I've made a point of never mentioning his father when he's out of line, because he himself, once he's in the teary/sorry phase, cries about how he's bad like his daddy, and how he doesn't want to be. It breaks my heart. Of course, at 9, logical reasoning and decision making go right out the window when he gets cross, so sadly we frequently go around this loop. I have no idea how to shift his deep seated feeling of innate badness.

RebelRogue · 21/07/2016 19:03

What outlets does he have for his feelings (anger,upset,confusion etc) ?

BuffytheReasonableFeminist · 21/07/2016 19:04

This reply has been deleted

Message withdrawn at poster's request.

RebelRogue · 21/07/2016 19:09

I agree with buffy,when he says that, tell him HE is not bad,his behaviour is,and he can choose how to behave(and offer him alternatives), talk about it and his feelings when he is calm. Acknowledging his feelings will help,but he needs help to understand that his past and his choices now do not define him forever

LilacSpunkMonkey · 21/07/2016 19:28

Just marking a place so I can read and learn!

NotQuiteSoOnEdge · 21/07/2016 19:32

Thank you, Buffy, that's exactly the thing.

That's reassuring what you've written. I'm fortunate in that I have a physics degree, and volunteer to teach maths in his school. I'm also a 'tinkerer', so I can fix bikes, plugs, electricals, do woodwork and metalwork, so he sees me doing everything. In fact, the one thing he sees me hating and struggling with is cooking.
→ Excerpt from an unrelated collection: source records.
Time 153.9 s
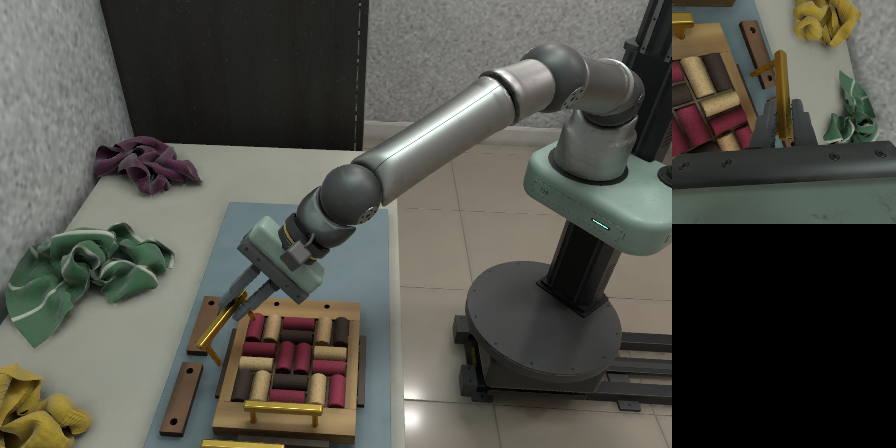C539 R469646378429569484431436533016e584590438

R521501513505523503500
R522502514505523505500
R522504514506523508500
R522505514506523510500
He himself is 'atypical', hates football, does ballet, loves music, has long 'surf dude' hair, loves music and drama, writes endless stories, but also loves minecraft, aeroplanes, cars and race drivers, speed and loud silliness. I find him a fascinating mix, but he is aware himself that he's 'different' to the idea of 'a boy', and he struggles with that too. I always feel I struggle to set the tone right. I've sat on expressions like 'that's for girls', and he does fairly well at carving his own path, but it's me that struggles, because there isn't an existing role model in my head for where he's going. Just, 'not that kind of boy', anti-patriarchy if you like, is a bit of a negative target. But I have no positive ones in my life to use!

I hope you can see what I'm struggling to say, sorry if all the 'typical boy' stuff is not ok here.

NotQuiteSoOnEdge · 21/07/2016 19:39

Cross posts! (RL is inconvenient at times...)

I do very much tell him I love him, hate the behaviour, and when he cries about being bad I remind him of all his good bits, and reassure him he will grow into the man he wants to be. He seems convinced he's headed for prison. It's a slow process.

We've had a lot of help from school and CAMHS (mixed blessing), and now I just would like to know about how to do these conversations around respect, bodily autonomy, anger and violence, emotional health, the rights of women etc. All very worthy, and he's 9, so at an age to begin to process some of these ideas, but again, I'm parenting in a vacuum because none of this ever happened for me. I have no template.

tryingtomakesenseoflife · 21/07/2016 19:40

Thanks for the thread Mamaka. I too looked up women's groups in my area but there were too many! I live in a very "right on" place.

I fear my anger is probably unhealthy but I dont think it's entirely irrational. I hope that exploring ideas and increasing my knowledge and understanding will help me find a way to live more usefully with the anger and other negative feelings. Maybe even a small hope the process could be empowering.

Interested in the discussion about children as that is where my feelings could be damaging. Helpful posts already.